Les danseurs eux aussi incarnent à la perfection cette contradiction interne à leur ville d’origine : la technique de la danse classique est parfaite, les gestes maîtrisés (sans doute trop – on sent la concentration des danseurs), l’émotion, quant à elle, est soigneusement intériorisée. Celle-ci est signifiée, par le biais de gestes caricaturaux (hésitations des amoureux, fausses sorties de scène à foison, mains qui s’effleurent et rougissent de s’être effleurées), mais ne semble pas vécue. En résulte un mélange étrange, cette contradiction voulue qui frustre certainement le spectateur, mais incarne néanmoins la réalité d’une Chine prise entre tradition de retenue orientale et influence jazz occidentale.

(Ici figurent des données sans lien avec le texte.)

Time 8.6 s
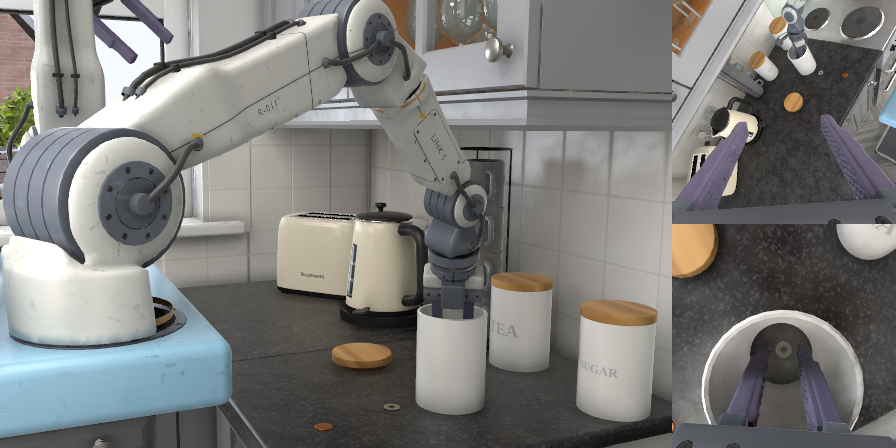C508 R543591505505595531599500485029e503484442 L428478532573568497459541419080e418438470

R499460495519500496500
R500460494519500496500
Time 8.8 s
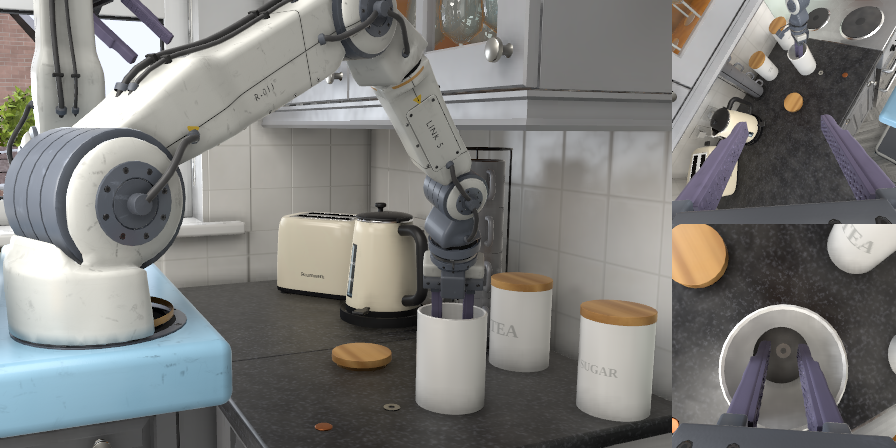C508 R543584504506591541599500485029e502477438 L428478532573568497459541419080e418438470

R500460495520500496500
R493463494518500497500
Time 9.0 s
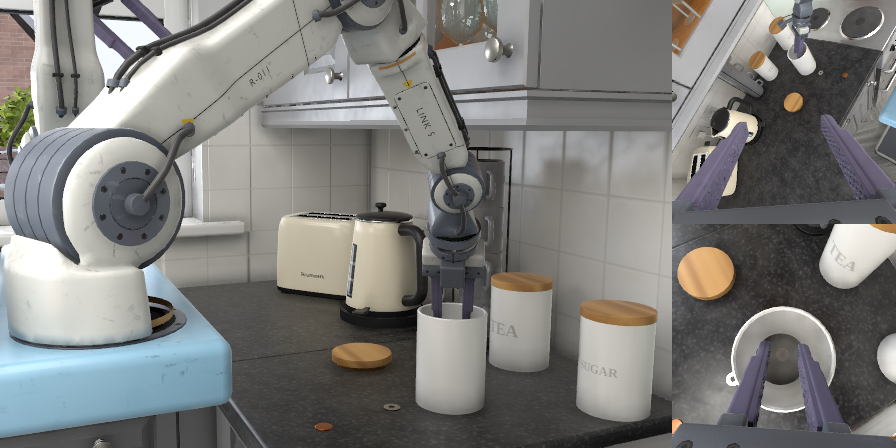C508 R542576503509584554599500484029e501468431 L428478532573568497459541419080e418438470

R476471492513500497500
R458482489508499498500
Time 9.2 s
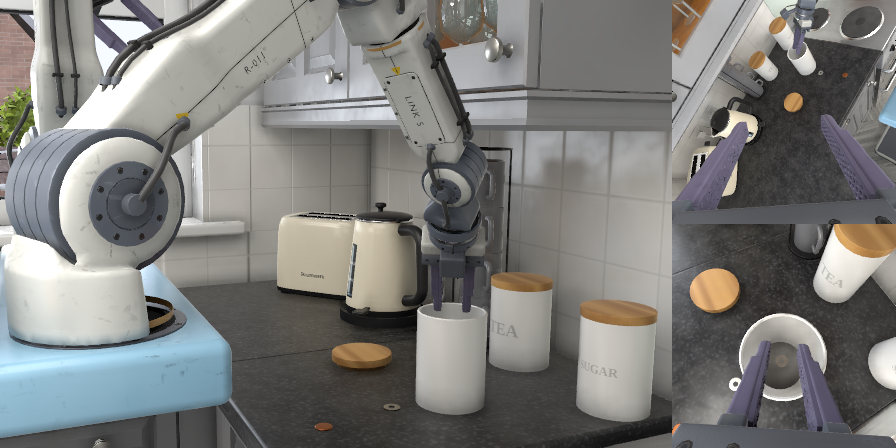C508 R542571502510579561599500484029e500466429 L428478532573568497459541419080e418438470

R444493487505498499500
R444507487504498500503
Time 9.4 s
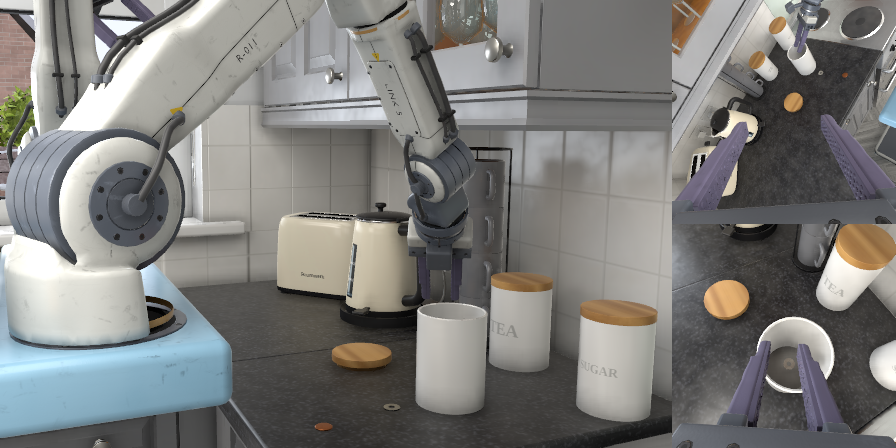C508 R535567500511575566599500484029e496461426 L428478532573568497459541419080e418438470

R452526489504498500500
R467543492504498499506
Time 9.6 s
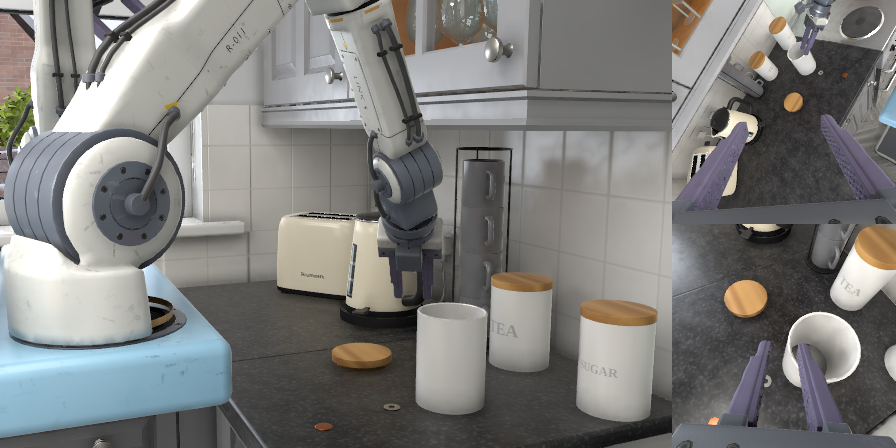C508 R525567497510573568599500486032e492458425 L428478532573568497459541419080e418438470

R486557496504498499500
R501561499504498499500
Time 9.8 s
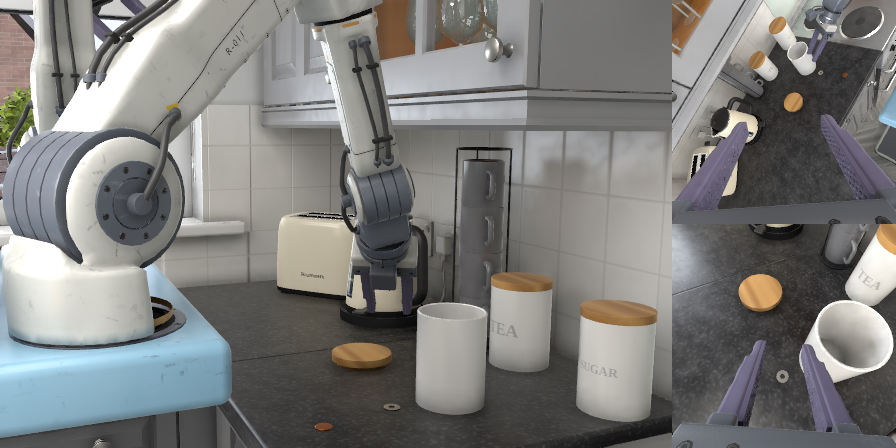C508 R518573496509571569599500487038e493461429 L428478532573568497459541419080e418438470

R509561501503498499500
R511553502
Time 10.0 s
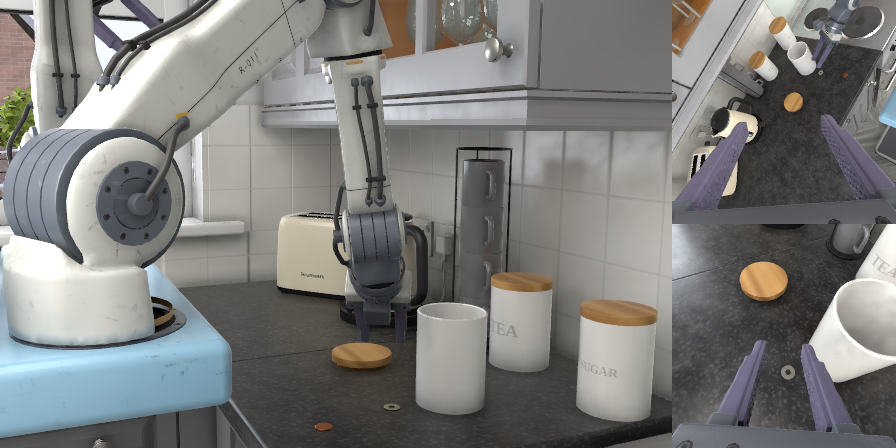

Malgré une technique remarquable et des scènes de groupe très bien chorégraphiées, l’on regrette le pittoresque un peu facile des costumes et des décors, ainsi que l’absence – incompréhensible – d’un travail plus poussé de la lumière.

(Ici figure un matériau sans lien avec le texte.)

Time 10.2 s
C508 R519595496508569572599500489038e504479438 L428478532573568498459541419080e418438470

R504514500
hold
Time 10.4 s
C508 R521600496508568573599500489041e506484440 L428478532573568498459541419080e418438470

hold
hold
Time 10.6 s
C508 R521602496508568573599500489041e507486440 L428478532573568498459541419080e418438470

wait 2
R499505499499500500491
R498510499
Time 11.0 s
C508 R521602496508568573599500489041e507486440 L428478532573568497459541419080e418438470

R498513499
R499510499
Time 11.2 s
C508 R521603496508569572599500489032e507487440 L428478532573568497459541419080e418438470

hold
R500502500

La référence à la légende chinoise du Bouvier et de la Tisserande est sans doute l’une des propositions les plus intéressantes de ce ballet, dont la force et la faiblesse est d’avoir trop voulu jouer des paradoxes d’une ville prise entre deux mondes. Le livret en est d’une assez déconcertant : l’on passe d’un air de jazz à des tonalités asiatiques, en faisant un détour par le répertoire classique. Si la démarche est louable, le résultat ne fait guère sens, et empêche les spectateurs d’être jamais totalement plongés dans l’univers proposé.
L’on saluera toutefois le remarquable travail des danseurs et la maîtrise chorégraphique, particulièrement appréciable dans le pas de deux dans la chambre du second acte, en espérant trouver la semaine prochaine avec La Fille aux cheveux blancs cette émotion que l’on a cherchée, sans grand succès, dans A Sign of love.